“Now when the apostles at Jerusalem heard that Samaria had received the word of God, they sent to them Peter and John, who came down and prayed for them that they might receive the Holy Spirit; for it had not yet fallen on any of them, but they had only been baptized in the name of the Lord Jesus. Then they laid their hands on them and they received the Holy Spirit.”
Confirmation perfects Baptismal grace; it is the sacrament which gives the Holy Spirit in order to root us more deeply in the divine filiation, incorporate us more firmly into Christ, strengthen our bond with the Church, associate us more closely with her mission, and help us bear witness to the Christian faith in words accompanied by deeds.
Confirmation, like Baptism, imprints a spiritual mark or indelible character on the Christian's soul; for this reason one can receive this sacrament only once in one's life.

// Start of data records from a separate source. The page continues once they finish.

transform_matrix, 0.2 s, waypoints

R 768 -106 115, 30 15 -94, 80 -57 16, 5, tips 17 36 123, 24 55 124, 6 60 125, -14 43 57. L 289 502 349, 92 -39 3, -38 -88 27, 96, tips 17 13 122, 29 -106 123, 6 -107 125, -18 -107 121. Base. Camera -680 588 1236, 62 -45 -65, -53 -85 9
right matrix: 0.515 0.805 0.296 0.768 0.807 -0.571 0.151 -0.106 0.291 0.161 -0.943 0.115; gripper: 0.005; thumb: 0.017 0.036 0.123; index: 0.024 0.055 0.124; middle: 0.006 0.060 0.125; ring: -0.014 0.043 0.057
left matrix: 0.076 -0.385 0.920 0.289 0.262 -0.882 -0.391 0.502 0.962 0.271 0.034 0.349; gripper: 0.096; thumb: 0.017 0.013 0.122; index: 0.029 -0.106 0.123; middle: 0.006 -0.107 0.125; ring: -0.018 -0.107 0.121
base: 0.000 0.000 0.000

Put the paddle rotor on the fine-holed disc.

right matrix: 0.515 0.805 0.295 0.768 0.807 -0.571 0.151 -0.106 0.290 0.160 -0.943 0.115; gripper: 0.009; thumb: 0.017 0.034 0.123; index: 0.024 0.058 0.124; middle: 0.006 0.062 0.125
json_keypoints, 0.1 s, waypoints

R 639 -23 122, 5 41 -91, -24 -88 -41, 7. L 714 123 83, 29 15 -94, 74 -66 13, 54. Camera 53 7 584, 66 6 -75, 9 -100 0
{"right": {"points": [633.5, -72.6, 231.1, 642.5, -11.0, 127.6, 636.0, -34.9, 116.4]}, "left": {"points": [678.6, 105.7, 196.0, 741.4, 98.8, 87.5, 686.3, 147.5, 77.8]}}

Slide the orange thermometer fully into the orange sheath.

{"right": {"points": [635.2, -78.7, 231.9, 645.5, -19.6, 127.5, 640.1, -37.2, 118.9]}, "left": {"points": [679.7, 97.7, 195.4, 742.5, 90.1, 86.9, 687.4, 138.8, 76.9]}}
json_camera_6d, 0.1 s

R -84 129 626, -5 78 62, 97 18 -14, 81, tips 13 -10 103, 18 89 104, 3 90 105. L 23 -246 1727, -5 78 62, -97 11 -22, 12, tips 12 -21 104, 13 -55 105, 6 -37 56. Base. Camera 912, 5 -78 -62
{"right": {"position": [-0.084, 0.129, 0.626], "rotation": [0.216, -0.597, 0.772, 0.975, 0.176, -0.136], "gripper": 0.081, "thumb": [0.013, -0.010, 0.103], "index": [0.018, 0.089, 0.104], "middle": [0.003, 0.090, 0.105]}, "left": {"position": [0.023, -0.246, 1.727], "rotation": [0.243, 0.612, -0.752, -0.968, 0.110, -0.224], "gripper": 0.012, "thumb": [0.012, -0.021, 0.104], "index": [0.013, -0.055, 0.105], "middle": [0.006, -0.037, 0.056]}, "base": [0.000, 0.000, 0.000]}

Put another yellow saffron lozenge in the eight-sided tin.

A candidate for Confirmation who has attained the age of reason must profess the faith, be in the state of grace, have the intention of receiving the sacrament, and be prepared to assume the role of disciple and witness to Christ, both within the ecclesial community and in temporal affairs.
The essential rite of Confirmation is anointing the forehead of the baptized with sacred oil (chrism), together with the laying on of the minister's hand and the words: “Be sealed with the Gift of the Holy Spirit.”